これらのうち、①~⑥(②については、契約期間満了後にこの契約を更新する場合があるとき)は必ず定めなければならない事項(絶対的必要記載事項)であり、書面で明示しなければなりません(⑤のうち昇給については除きます)。一方、⑦~⑭は、その制度がないならば必ずしも規定しなくてもよい事項(相対的必要記載事項)です。しかし、該当する制度がある場合には、書面によって明示することが望ましいでしょう。

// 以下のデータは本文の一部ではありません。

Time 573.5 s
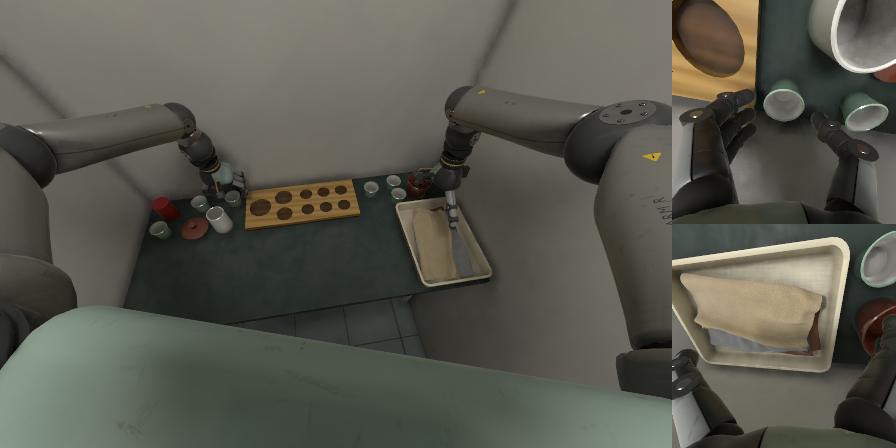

労働条件の明示は、労働契約を締結する際に行います。かつては書面の交付に限られていましたが、今では労働者が希望した場合、FAXや電子メール、SNS等でも明示できるようになっています。
明示された労働条件が事実と異なる場合
明示された労働条件が事実と異なる場合には、労働者は労働契約を即時に解除することができます。これが原因で14日以内に労働者が帰郷する場合には、使用者はそのために必要な旅費を負担しなければなりません。
必ず定めなければならない事項とは
●期間の定めのある労働契約を更新する場合の基準
・「契約更新の判断基準」としては、「契約期間満了時の業務量により判断する」「労働者の勤務成績、態度により判断する」「労働者の能力により判断する」「会社の経営状況により判断する」「従事している業務の進捗状況により判断する」等を明示することが考えられる
●就業の場所、従事すべき業務に関する事項
・雇い入れ直後の就業の場所、従事すべき業務
➡将来の就業場所や従事させる業務をあわせ網羅的に明示することも可能
●始業・終業時刻、時間外労働の有無、休憩時間、休日、休暇、就業時転換に関する事項
・労働者に適用される労働時間等に関する具体的な条件を明示
➡明示すべき事項の内容が膨大なものとなるときには、時間外労働の有無以外の事項については、勤務の種類ごとの始業・終業時刻や休日等に関する考え方を示したうえで、適用される就業規則上の関係条項名を網羅的に示すことで足りる
●賃金(退職金・賞与等を除く)の決定、計算・支払いの方法、賃金の締め切り、支払いの時期、昇給に関する事項
・「賃金」については、基本給等について具体的な額を明記すること
➡就業規則に規定されている賃金等級等により賃金額を確定し得る場合は、当該等級等を明確に示すことで足りる
●退職に関する事項
・退職の事由・手続き、解雇の事由等
➡明示すべき事項の内容が膨大なものとなるとき、適用される就業規則上の関係条項名を網羅的に示すことで足りる
例:退職に関する事項は、就業規則第○条による。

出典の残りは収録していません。